If Congress remains deadlocked and does not pass the bill by Sept. 30, Hawkins said D.C. could lose about $1.4 million from its Ryan White funding allocation.

She said the city received about $26.9 million in Ryan White funds for the current fiscal year.

"We really won't know the exact amount until the bill is passed and the numbers are calculated," Hawkins said.

She said the bill includes a provision that could subject D.C. to further cuts in funds by requiring cities and states to spend all of their Ryan White funds in a given fiscal year before they become eligible for a percentage of new funds the following year. In the past, D.C. often has failed to spend large portions of its federal AIDS funds in the year the funds were disbursed to the city due to problems in the city's AIDS office.

Hawkins said that under the current version of the pending Ryan White reauthorization bill, if D.C. and other jurisdictions don't "obligate" at least 98 percent of their Ryan White funds by the end of the fiscal year, they would be eligible for only about half of the Ryan White funds it received the previous year. She said it was unclear whether federal officials would interpret "obligated" funds as funds that were spent or funds earmarked for specific programs or community groups that carry out the city's AIDS programs.

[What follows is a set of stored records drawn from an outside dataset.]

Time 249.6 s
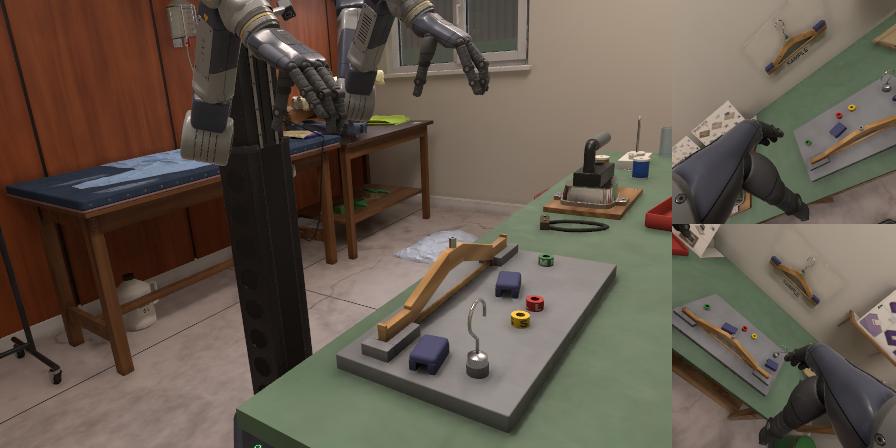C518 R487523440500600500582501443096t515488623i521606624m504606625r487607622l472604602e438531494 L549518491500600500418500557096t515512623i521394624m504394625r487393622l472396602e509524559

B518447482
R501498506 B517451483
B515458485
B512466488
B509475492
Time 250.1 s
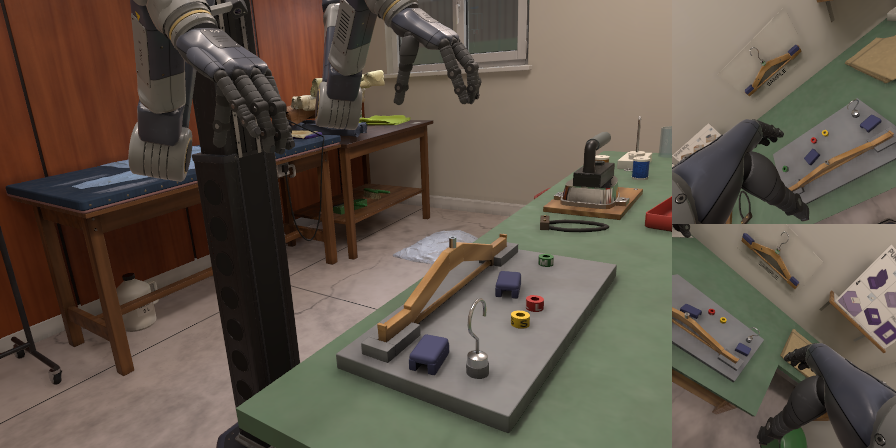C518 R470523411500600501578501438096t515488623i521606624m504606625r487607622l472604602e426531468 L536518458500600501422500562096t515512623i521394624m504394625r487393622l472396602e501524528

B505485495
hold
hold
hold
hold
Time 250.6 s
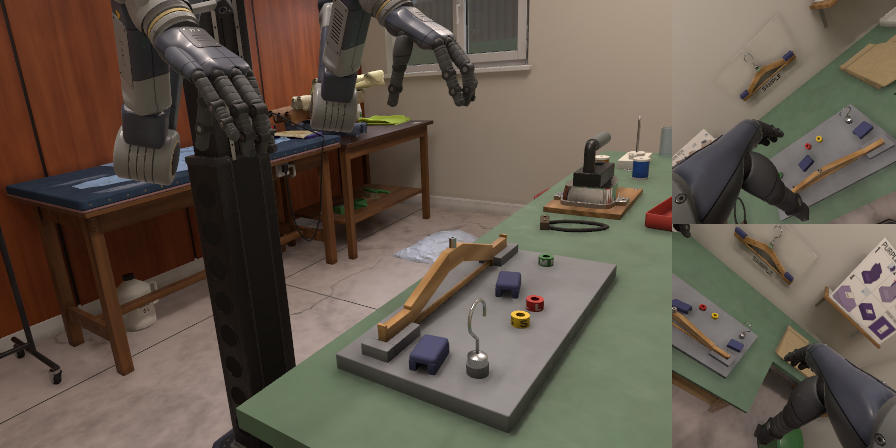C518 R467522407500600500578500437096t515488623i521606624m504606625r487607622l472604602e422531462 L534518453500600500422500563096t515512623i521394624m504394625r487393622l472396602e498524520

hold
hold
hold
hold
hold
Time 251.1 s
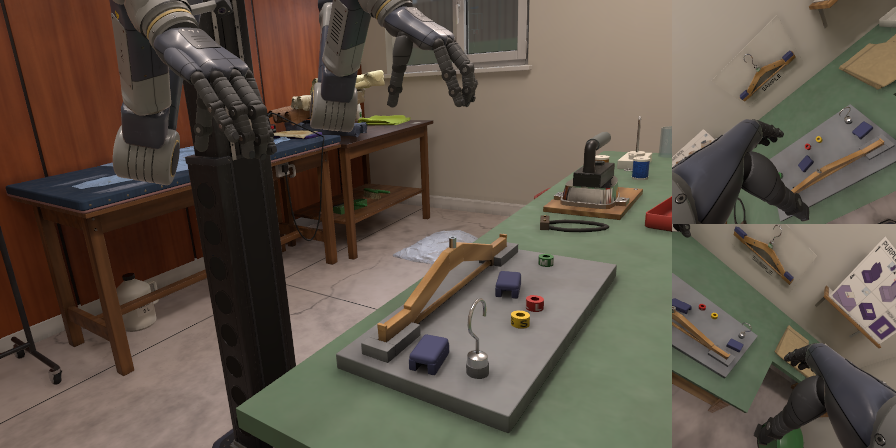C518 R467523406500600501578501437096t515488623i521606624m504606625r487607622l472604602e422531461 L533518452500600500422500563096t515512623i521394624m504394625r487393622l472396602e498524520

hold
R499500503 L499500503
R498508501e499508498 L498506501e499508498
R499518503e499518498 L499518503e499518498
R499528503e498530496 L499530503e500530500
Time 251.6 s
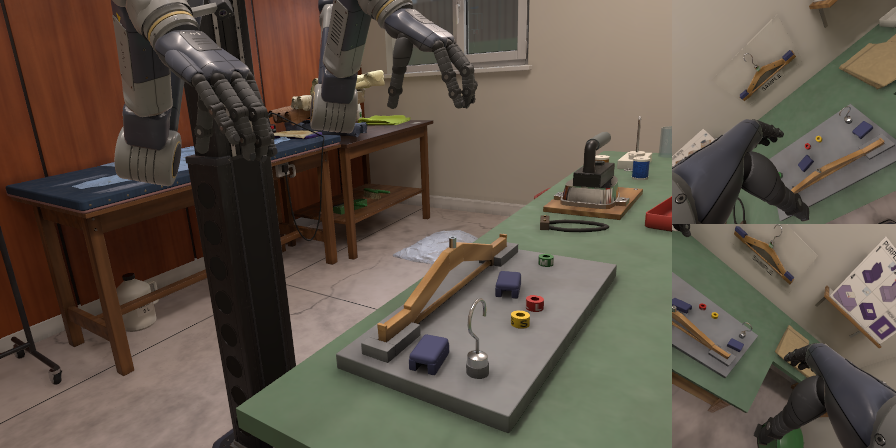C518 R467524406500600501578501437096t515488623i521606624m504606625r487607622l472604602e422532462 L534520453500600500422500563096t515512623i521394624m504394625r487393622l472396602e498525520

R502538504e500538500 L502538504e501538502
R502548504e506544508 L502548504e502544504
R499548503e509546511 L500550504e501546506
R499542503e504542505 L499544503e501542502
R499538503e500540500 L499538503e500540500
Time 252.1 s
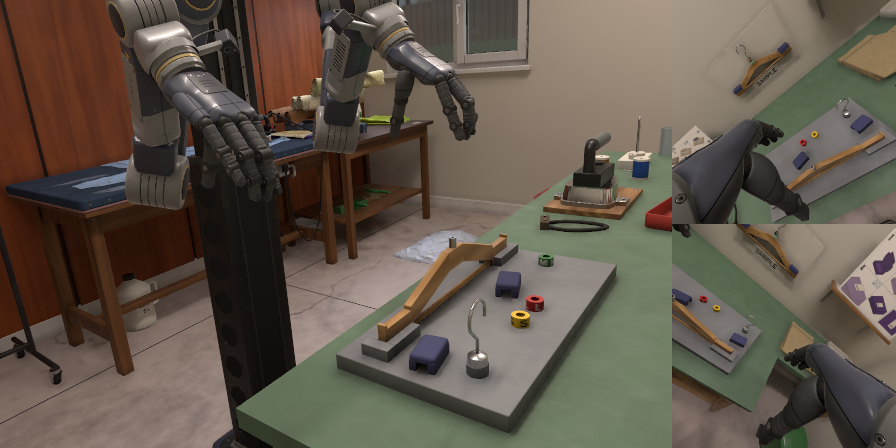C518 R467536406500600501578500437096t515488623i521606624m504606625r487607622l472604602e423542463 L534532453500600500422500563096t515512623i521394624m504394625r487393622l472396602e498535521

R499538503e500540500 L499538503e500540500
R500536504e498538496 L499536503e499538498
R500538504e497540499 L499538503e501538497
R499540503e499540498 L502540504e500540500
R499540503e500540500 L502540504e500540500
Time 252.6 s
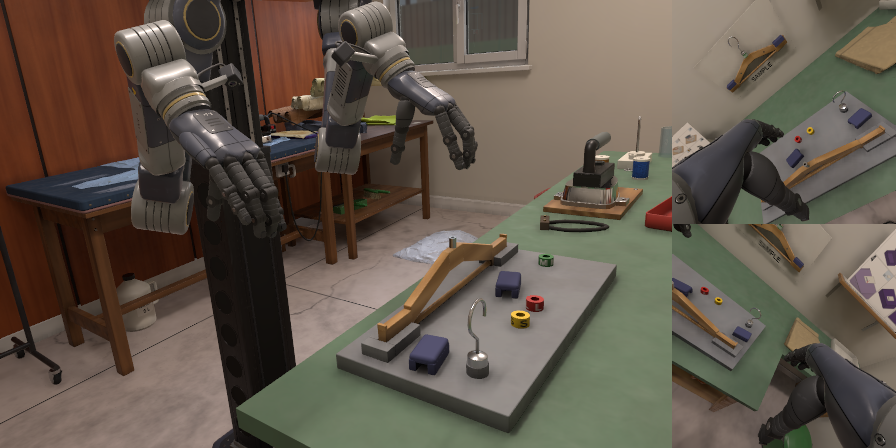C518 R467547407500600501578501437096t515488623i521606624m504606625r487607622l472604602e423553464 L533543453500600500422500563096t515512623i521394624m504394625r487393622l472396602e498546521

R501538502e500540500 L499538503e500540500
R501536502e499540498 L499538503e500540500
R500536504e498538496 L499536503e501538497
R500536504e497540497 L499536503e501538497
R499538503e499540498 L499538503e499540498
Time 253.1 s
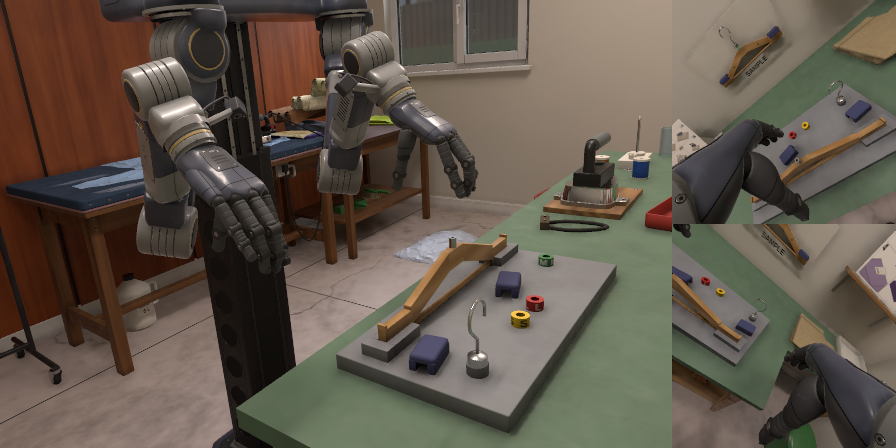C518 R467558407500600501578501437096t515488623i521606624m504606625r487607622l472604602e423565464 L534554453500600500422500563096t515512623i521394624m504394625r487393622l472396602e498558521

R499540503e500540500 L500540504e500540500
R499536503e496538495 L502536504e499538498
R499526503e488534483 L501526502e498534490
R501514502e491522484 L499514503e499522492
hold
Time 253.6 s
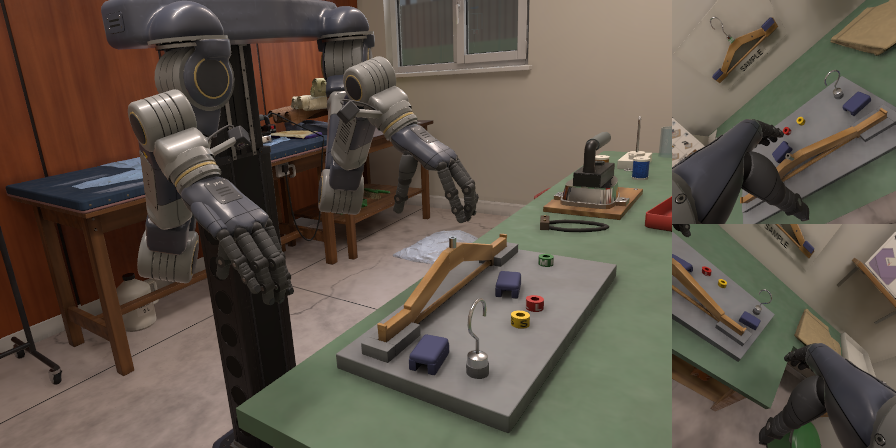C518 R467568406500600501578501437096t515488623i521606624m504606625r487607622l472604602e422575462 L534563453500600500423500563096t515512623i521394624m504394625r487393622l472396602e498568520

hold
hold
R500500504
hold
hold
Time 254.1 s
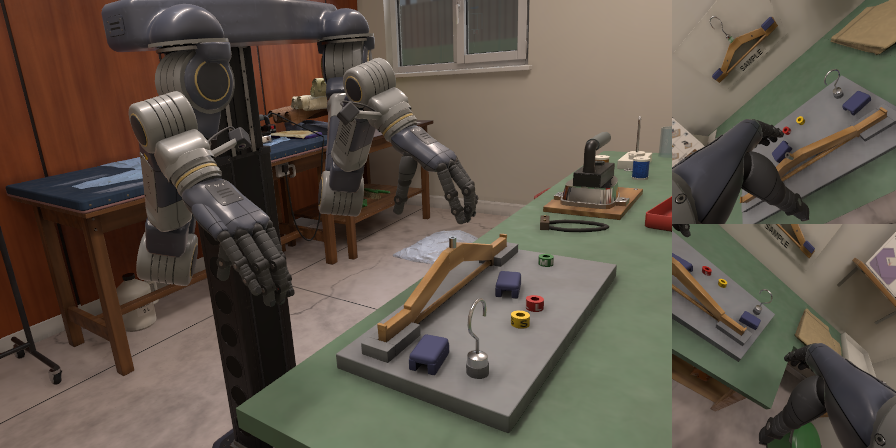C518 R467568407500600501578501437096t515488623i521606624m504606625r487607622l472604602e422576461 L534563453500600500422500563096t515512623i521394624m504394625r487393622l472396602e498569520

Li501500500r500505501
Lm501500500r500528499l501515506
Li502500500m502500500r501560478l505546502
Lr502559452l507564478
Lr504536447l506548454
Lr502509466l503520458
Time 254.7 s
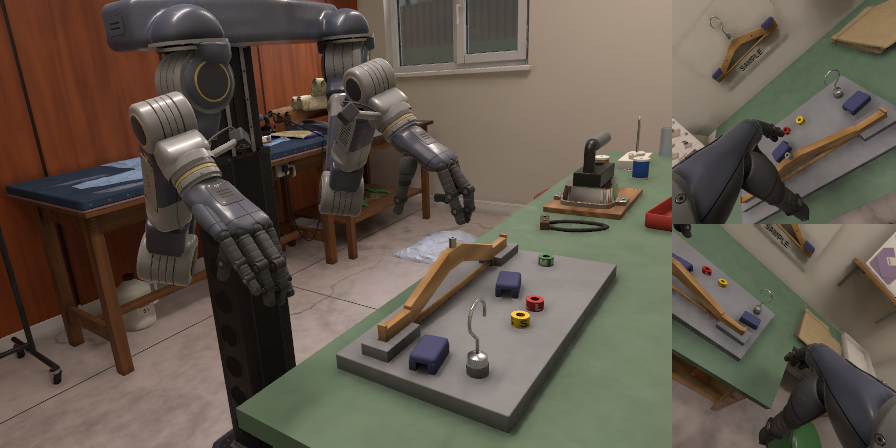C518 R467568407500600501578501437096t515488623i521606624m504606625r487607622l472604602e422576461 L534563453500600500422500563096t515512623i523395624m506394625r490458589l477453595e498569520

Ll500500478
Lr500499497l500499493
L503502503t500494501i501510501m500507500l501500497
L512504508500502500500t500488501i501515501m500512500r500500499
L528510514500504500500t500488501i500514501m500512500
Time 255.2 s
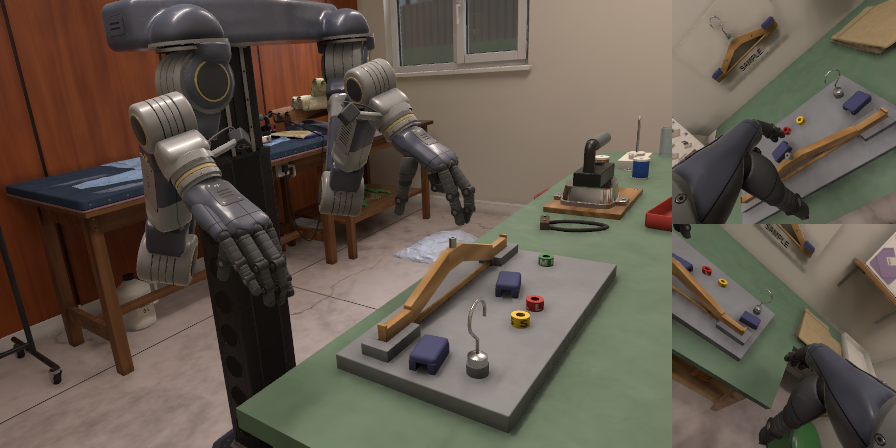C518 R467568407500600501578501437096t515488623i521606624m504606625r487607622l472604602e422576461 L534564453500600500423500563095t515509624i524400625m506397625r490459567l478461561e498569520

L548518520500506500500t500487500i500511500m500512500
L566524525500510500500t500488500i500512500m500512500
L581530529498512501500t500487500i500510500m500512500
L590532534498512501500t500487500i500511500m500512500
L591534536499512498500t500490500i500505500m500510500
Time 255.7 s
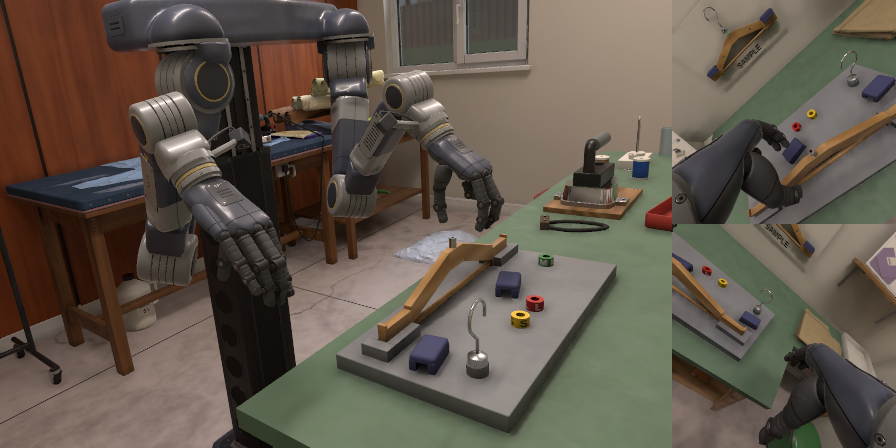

In either case, Hawkins said, the District stands to lose millions of dollars if it doesn't "get its act together" in disbursing federal AIDS funds in a timely fashion.

Gay D.C. Councilmember David Catania, who chairs the Council's Committee on Health, has criticized the city's procurement and AIDS office leaders for not moving quickly enough to disburse federal AIDS funds.

Carl Schmid, federal affairs director of the AIDS Institute, and Jim Driscoll, an official with AIDS Health Care Foundation, said their groups support the current bill as the best possible compromise likely to clear Congress.

"It's the product of a series of compromises between different groups and different interests," said Schmid.

"Everybody has acted in good faith," said Driscol, in referring to the bipartisan coalition of senators and House members who drafted the bill and who, according to Driscoll made numerous changes at the suggestion of AIDS groups.

"Most of the parties are taking a loss and most of the parties are making gains in at least when you consider the overall bill," he said.